Taliban fighters may not even deserve all of Geneva's privileges, as the White House argues, because their aid to al-Qaeda's terrorist activities was heedless of the laws of war. Blowing up occupied skyscrapers to kill civilians is certainly inconsistent with the laws of war, just as it violates the Koran.

Brosnahan will muster a fistful of theories to suppress the use of his client's statements, hoping that some of them will stick. He will charge coercion. The CIA agent first on the scene at the Afghan prison allegedly told the young Taliban that he had to choose if he wanted to live or die because his colleagues couldn't take all the Taliban prisoners into American custody. But Lindh didn't talk at the time, and after the uprising was safely placed in American hands anyway. Brosnahan has charged that a voluntary statement was later impossible because his client was wounded and under treatment. But there is no suggestion that Lindh was in a dream state or imagining his adventures when he recounted them at length to American interrogators.

Brosnahan will also argue that questioning should have stopped as soon as he requested a chance to see his client. But only a suspect, not his parents, can accept an offer of counsel, and Lindh reportedly waived his right to counsel after standard Miranda warnings by FBI agents brought to the scene.

The major point remains the same. A later prosecution for war crimes or terrorism does not insulate a battlefield prisoner from the inconveniences of war-fighting. Combatants are subject to internment until a conflict is over, to keep them from returning to the battle. And they can be questioned at length for intelligence purposes. Criminal charges, judges, and courtrooms have nothing to do with it.

One may draw a close analogy from the world of intelligence wiretaps. Electronic surveillance can be used against foreign powers and persons working for foreign powers, even within the territorial United States, and the threshold to allow this is far lower than the criminal law standard of probable cause. The information obtained, if it reveals a crime, can also be used at trial, so long as the original purpose of the tap was not pretextual.

Perhaps the greatest evidentiary problem for Brosnahan and his client is Lindh's bedside interview with journalist Robert Pelton shown on CNN last December. One can debate Pelton's technique, and whether it's good journalism to feign sympathy with a violent man, offering to e-mail his parents and saying of jihad that "I respect the cause and I respect the call." But the interview could hardly be called "involuntary."

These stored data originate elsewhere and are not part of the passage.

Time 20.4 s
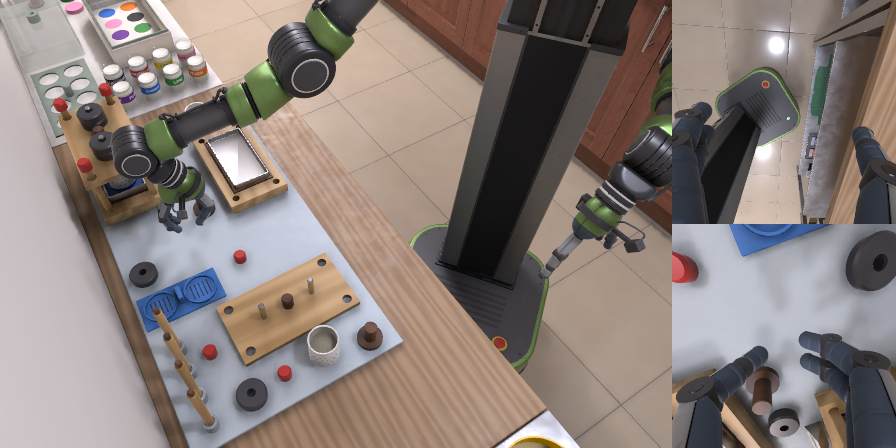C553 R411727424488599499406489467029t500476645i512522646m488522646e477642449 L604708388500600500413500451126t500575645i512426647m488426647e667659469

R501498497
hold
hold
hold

A judge reviewing the broadcast tape will be able to evaluate Lindh's demeanor and composure. Lindh was not grunting one-syllable answers to yes-or-no questions put by Pelton. Rather, he gave a ground-level narrative of his progress in fighting in the jihad. He said that the front-line brigade was "funded by [Osama] bin Laden" along with the training camp. "We all have the same cause," noted Lindh. "Did you enjoy the Jihad?" Pelton asked. "Was it a good cause for you?" "Definitely," replied Lindh.

In finding the path of the law in a time of peril, we need to understand that al-Qaeda's terrorism is intended as a public war against the West. It is not just crime, and certainly not adventure. The noisy motions in the Lindh case may be much ado on the way to a guilty plea. But in other situations, such as war crimes tribunals, internment of combatants, and pursuit of al-Qaeda in third party countries, we may also have to reconcile the separate legal regimes of war and criminal law. Law's adaptation to danger is a problem we have to think through soberly, to keep both our country and our liberties safe.

Ruth Wedgwood is a professor of law at Yale and Johns Hopkins University, and a former federal prosecutor.